Still, for all its power and beauty, there were real limits to what could be said within my faith tradition. Like any other identity, religious identities and their attending traditions need boundaries, which often become walls. I thus grew frustrated and sought more freedom to speak and to think. Encouraged by my spiritual mentors in the seminary, I found that freedom within the academy, where one is actively encouraged to say what one thinks, as long as one can support such claims with evidence and a convincing defense of one's method‑that is, how exactly one arrived at one's conclusions. Here is an entire culture that exists, ideally anyway, for the sake of professing the truth, comfortably or uncomfortably.
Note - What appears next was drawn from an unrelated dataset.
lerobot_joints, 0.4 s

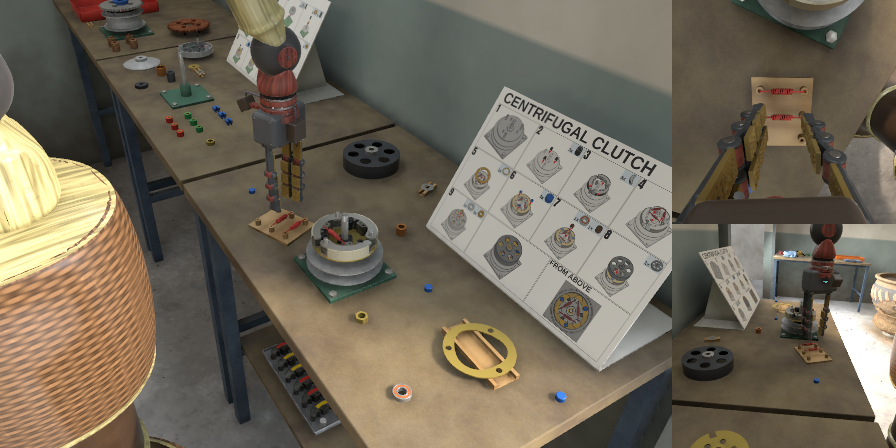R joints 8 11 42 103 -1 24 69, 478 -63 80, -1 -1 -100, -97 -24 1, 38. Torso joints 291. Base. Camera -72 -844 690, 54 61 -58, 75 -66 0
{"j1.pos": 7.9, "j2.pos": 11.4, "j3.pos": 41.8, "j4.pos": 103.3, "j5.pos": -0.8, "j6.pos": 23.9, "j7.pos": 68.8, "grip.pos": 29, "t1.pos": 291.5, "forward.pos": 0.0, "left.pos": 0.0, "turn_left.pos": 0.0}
All three disciplines (spiritual direction, psychoanalysis, and the intellectual life), moreover, were intimately bound up with a fourth esoteric technology of Western cultural history‑the mystical life, that is, the quest for a felt and transformative union with the divine. Etymologically speaking, the mystical (mustikon) is quite literally "the secret," "the hidden." Although it is certainly filled with its own secrets , perhaps one of the defining features of the mystical life is its collapsing of the inside and the outside, a kind of fusion or boundary crossing that recognizes no ultimate differentiation from the rest of the universe, be it naturally or culturally defined. If human identity can develop and survive only through processes of psychic differentiation, here we have an ultimate denial of differentiation and, with it, an irrepressible desire to speak and write secrets, that is, to cross those boundaries and transgress those assumed customs, identities, and protective measures that give security to the ego, all the while affirming both the potential terror and suffering of this process and the power of this most radical of denials‑the denial of (ultimate) difference itself. There can be no secrets in deep communion or unity, for a secret demands at least two separated selves. On this level, at least, the mystical is a kind of complete and troubling, even scandalous transparency

It was this quadruple training‑at once deeply religious and deeply suspicious‑that made my hermeneutical encounters with the published "public secrets" of a Bengali textual corpus virtually inevitable and produced my first book, Kdlis Child: The Mystical and the Erotic in the Life and Teachings of Ramakrishna, a psychoanalytically informed study of the erotic mysticism of the Hindu saint Ramakrishna Paramahamsa (1836‑1886). But none of these cultural practices‑not confession, not spiritual direction, not psychoanalysis, not Christian mysticism‑prepared me for the cross‑cultural and theoretical complexities of what it would mean to study and write about someone else's secrets (another mystical denial of difference), even if (a) these were not private at all but were in fact published in texts available to quite literally millions of readers, and (b) they would soon become my secrets as well, as the texts transformed my own psyche, body, and life. The heart of the present book is the story of the latter hermeneutical‑mystical process and how it informs my theorizing about the history of mysticism. It is about a kind of manic creative possession, a mildly dissociative trancelike state that was first induced by a hermeneutical encounter with the Bengali texts and out of which I would later think and write and speculate, "speculation" here understood not as a kind of groundless guessing, but as a type of intuitive visionary experience (speculare, "to see") in the necessary mirror (speculum) of the texts as both other and self.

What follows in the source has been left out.